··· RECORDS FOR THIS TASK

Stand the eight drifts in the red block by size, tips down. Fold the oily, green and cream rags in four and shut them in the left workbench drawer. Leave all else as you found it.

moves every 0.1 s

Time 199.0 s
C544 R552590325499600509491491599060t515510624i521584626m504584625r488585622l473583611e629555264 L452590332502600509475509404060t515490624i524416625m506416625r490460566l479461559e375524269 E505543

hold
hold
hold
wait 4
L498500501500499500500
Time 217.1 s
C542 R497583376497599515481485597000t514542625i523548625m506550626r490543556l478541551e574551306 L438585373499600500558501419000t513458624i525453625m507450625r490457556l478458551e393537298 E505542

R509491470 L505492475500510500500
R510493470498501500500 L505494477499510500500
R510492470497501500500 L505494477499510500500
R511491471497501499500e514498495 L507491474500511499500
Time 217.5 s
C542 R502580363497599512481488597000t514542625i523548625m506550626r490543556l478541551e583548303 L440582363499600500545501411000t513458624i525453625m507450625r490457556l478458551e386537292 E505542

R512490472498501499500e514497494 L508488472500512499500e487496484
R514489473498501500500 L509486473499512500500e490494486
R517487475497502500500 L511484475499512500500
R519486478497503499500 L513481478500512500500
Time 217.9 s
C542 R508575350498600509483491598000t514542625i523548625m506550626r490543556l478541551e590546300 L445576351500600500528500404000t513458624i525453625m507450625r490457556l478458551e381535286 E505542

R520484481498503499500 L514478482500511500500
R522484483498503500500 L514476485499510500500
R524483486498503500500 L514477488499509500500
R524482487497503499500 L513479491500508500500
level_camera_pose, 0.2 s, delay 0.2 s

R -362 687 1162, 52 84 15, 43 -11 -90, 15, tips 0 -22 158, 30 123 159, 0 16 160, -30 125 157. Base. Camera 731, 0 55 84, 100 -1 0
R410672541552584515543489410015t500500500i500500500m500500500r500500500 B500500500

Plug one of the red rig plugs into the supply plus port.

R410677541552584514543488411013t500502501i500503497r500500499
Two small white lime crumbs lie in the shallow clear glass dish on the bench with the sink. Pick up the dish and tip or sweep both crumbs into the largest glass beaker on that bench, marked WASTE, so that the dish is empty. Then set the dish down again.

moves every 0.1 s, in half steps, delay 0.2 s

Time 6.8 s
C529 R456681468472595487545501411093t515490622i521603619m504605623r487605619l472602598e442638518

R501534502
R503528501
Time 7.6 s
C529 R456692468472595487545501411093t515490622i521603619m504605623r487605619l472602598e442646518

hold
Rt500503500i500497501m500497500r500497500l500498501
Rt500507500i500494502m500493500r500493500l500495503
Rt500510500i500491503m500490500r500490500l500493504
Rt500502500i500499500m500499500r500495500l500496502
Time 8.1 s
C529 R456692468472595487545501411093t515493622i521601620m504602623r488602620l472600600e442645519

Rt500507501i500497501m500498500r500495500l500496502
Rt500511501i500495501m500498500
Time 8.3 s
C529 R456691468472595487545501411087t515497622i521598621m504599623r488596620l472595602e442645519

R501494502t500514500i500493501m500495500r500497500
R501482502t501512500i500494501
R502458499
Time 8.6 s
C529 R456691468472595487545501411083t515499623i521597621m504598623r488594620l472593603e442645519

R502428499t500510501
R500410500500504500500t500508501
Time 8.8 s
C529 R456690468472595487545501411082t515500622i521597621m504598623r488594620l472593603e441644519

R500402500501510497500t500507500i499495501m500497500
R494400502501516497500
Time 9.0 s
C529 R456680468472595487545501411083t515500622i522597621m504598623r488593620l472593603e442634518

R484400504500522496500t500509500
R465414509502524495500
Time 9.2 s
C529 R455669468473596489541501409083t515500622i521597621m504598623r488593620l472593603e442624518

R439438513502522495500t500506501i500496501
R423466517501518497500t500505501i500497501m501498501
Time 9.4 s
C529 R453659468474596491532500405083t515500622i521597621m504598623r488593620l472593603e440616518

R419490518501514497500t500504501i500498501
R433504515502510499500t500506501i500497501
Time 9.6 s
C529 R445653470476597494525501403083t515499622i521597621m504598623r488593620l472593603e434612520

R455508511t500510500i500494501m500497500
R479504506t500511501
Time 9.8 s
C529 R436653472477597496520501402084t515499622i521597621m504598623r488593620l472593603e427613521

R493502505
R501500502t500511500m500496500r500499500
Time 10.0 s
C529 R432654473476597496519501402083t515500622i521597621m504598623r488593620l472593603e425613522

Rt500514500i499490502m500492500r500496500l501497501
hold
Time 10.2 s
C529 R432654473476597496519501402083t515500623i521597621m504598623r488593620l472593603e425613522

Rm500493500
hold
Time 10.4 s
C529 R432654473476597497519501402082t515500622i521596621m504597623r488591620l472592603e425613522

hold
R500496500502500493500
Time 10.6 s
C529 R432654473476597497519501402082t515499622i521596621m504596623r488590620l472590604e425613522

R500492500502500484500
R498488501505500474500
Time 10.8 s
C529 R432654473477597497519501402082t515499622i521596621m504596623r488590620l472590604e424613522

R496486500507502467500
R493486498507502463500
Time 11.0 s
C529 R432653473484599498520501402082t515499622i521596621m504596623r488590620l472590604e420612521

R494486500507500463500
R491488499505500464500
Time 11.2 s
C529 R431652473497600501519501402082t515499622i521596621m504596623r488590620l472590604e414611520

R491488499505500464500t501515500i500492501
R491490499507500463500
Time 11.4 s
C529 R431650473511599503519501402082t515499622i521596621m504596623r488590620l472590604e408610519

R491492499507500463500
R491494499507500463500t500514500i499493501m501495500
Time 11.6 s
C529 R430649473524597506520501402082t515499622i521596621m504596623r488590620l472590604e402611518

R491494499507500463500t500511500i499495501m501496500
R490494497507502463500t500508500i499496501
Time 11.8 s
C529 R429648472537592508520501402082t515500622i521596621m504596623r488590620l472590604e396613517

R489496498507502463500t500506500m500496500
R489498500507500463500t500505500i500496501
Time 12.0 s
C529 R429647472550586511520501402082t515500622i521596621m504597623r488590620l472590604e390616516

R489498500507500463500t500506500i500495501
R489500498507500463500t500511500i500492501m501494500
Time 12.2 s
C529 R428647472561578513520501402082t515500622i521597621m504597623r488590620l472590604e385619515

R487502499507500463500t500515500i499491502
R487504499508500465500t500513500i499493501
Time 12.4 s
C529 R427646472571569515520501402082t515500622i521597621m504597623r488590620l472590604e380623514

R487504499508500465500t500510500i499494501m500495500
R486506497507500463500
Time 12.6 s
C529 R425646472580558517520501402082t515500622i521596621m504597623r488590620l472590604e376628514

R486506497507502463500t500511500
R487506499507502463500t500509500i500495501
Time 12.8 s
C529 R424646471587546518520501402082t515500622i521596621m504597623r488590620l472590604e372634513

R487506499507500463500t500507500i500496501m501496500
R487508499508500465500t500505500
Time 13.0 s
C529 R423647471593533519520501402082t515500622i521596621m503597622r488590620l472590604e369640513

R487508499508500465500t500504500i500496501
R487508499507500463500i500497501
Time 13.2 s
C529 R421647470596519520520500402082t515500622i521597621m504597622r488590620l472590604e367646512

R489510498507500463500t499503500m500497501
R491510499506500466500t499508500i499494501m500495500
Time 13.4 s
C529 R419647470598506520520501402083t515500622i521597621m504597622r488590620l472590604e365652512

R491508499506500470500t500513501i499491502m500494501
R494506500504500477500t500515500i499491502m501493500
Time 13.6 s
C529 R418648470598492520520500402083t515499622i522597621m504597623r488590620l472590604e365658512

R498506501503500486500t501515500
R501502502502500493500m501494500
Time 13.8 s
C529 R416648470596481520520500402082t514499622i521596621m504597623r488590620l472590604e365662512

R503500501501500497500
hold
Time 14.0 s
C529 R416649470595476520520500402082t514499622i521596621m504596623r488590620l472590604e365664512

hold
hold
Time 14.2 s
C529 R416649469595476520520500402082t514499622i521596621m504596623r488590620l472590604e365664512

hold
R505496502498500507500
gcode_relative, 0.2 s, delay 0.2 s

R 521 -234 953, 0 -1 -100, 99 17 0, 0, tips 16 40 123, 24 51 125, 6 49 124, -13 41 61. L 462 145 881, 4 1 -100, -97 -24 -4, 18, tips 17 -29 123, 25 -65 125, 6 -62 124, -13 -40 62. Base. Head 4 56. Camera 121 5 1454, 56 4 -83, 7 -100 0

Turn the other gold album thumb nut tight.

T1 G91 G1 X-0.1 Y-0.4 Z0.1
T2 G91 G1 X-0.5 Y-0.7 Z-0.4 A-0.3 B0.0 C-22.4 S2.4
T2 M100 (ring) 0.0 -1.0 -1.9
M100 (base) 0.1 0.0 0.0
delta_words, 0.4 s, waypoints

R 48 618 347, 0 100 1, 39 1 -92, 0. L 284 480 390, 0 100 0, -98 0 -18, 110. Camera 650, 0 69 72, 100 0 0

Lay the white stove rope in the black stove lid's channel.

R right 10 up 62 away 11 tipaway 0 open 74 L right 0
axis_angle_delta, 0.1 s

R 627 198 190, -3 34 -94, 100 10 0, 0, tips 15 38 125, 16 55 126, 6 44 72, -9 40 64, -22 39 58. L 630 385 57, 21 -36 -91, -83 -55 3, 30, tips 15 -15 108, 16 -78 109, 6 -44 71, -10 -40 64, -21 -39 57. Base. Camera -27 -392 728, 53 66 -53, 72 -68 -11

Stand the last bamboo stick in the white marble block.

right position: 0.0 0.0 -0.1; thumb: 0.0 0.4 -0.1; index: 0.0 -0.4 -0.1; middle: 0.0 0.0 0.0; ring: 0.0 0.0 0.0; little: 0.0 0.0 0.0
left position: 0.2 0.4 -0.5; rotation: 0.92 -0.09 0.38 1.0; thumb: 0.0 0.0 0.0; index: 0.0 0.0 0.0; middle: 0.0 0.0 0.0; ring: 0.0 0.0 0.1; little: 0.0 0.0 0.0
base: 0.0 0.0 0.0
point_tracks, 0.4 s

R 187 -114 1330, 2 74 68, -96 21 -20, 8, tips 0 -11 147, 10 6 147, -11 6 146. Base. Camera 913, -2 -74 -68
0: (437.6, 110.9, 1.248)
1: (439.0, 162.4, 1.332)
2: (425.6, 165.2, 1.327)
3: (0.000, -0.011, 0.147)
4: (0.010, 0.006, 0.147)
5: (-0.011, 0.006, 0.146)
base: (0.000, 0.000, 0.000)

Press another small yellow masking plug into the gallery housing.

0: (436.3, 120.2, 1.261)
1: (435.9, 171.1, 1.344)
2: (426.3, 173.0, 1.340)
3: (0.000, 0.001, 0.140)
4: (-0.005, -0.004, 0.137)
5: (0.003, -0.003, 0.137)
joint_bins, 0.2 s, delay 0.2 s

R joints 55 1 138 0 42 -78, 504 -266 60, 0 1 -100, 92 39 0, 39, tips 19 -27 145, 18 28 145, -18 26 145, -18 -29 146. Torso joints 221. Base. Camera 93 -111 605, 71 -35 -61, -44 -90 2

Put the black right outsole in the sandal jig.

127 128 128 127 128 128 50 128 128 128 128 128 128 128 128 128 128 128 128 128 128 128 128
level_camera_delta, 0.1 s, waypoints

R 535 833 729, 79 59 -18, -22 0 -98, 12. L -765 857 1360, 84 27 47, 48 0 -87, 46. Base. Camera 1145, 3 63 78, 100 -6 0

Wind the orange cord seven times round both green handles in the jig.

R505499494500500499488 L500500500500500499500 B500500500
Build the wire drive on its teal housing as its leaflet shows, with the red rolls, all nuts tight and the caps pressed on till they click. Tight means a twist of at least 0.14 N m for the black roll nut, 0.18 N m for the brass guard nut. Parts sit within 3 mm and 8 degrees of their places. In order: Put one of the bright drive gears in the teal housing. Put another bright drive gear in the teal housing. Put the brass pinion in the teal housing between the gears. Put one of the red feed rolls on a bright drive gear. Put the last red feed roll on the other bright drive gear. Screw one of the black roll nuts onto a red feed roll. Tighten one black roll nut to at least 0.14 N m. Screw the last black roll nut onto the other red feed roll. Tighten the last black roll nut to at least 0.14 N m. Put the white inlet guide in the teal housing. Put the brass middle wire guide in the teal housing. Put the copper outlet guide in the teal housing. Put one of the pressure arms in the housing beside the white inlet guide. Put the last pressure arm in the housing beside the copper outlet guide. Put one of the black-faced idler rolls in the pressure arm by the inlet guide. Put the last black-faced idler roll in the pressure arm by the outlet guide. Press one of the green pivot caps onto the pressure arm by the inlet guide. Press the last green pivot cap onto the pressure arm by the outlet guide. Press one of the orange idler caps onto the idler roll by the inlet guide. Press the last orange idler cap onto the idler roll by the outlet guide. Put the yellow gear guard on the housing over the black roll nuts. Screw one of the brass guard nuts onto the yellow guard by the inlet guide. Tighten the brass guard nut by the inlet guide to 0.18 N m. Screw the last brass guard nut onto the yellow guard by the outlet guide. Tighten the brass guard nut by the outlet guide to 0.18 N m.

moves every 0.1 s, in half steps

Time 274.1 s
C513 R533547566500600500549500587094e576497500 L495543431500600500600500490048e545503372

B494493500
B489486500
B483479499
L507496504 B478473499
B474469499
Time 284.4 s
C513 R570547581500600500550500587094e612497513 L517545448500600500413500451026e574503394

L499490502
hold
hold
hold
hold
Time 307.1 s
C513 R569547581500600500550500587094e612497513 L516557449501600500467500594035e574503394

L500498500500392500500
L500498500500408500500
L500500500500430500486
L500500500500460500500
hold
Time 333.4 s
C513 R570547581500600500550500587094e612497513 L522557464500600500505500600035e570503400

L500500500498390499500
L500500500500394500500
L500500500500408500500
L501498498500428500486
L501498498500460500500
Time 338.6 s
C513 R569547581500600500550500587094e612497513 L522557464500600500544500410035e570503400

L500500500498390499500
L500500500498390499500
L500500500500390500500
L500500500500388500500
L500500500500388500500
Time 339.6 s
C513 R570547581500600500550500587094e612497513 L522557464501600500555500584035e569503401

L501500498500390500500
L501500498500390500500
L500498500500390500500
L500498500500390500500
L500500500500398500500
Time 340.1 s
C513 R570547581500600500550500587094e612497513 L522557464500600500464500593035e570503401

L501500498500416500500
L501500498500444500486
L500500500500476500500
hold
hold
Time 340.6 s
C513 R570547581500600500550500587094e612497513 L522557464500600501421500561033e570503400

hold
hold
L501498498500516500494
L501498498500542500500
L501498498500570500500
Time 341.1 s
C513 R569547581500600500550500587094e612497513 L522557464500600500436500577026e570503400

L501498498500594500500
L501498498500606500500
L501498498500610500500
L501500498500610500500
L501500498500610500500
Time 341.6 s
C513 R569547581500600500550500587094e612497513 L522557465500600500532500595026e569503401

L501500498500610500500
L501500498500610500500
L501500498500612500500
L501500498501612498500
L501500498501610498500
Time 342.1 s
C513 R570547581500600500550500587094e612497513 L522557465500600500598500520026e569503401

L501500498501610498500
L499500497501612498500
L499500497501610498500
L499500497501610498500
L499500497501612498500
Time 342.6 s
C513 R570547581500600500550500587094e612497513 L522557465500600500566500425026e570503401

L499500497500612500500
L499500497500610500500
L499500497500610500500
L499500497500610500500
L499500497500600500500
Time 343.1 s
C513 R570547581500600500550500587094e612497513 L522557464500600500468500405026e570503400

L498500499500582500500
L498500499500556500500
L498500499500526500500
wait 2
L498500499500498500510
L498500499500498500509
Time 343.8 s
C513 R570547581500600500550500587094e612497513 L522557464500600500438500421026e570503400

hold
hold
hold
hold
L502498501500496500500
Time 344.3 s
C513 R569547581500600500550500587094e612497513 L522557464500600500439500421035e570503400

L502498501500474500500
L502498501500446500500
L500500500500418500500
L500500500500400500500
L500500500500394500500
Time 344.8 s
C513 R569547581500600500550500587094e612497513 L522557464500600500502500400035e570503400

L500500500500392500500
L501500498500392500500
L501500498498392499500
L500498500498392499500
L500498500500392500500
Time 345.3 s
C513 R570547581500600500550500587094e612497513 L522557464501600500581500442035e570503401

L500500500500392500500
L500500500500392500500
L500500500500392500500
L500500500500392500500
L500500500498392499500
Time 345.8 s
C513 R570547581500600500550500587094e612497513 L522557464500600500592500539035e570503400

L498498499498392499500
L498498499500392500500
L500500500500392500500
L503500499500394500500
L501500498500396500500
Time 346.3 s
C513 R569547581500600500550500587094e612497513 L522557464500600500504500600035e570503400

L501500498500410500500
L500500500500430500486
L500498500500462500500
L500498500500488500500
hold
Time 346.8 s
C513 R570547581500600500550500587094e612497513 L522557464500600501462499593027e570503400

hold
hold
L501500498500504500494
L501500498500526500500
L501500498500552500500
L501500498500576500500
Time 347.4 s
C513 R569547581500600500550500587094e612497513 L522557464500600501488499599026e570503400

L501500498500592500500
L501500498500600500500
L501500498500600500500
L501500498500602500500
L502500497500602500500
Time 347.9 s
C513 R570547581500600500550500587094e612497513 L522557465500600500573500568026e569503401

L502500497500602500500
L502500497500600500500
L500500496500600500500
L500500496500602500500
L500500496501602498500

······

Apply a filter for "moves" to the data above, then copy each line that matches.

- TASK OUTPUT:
moves every 0.1 s
moves every 0.1 s, in half steps, delay 0.2 s
moves every 0.1 s, in half steps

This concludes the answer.